That said WG21 and WG14 don't seem to be able to get the memo that safety is more important than single core speed. Or as I suspect a bunch members are actually malicious.
Technically any new feature that requires backend support is an additional burden on backend devs. There's nothing special about constant-time builtins in this respect.
> since if they implemented it naively
Strictly speaking, whether an implementation is naive is independent of whether it is correct. An implementation that purports to be constant time while not actually being constant time is wrong, no matter how naive or sophisticated the implementation may be.
In some cases it might be necessary to consider the possibility of invalid memory accesses (and avoid the side-channels when doing so). (The example given in the article works around this issue, but I don't know if there are any situations where this will not help.)
> The CMOVcc instruction runs in time independent of its arguments in all current x86 architecture processors.
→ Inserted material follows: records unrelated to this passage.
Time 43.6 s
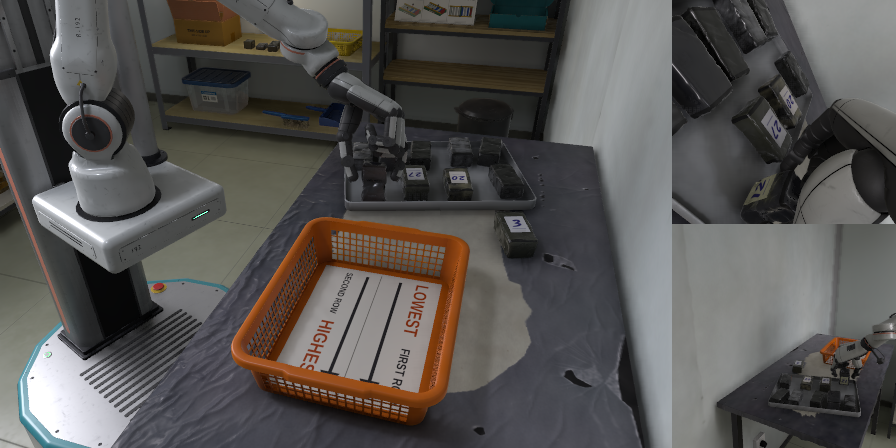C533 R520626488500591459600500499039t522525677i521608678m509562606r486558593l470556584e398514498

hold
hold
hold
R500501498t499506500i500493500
This includes variants that load from memory. The load is performed before the condition is tested. Future versions of the architecture may introduce new addressing modes that do not exhibit this property.
The list includes CMOV.
However, the instructions from the list are guaranteed to have constant execution time, even on any future CPUs, only if the operating system sets a certain CPU control bit.
So on recent and future Intel/AMD CPUs, one may need to verify that the correct choice has been made between secure execution mode and fastest execution mode.
#pragma GCC optimize ("O0")With "-O0", the generated code normally retains a huge number of useless register loads and stores, which lead to non-deterministic timing due to contention in the use of caches and of the main memory interface. Optimized code may run only inside registers, being thus executed in constant time regardless of what other CPU cores do.
The only good part is that this non-deterministic timing will not normally depend on the data values. The main danger of the non-constant execution time is when this time depends on the values of the processed data, which provides information about those values.
There are cases when disabling optimization may cause data-dependent timing, e.g. if with optimization the compiler would have chosen a conditional move and without optimization it chooses a data-dependent branch.
The only certain way of achieving data-independent timing is to use either assembly language or appropriate compiler intrinsics.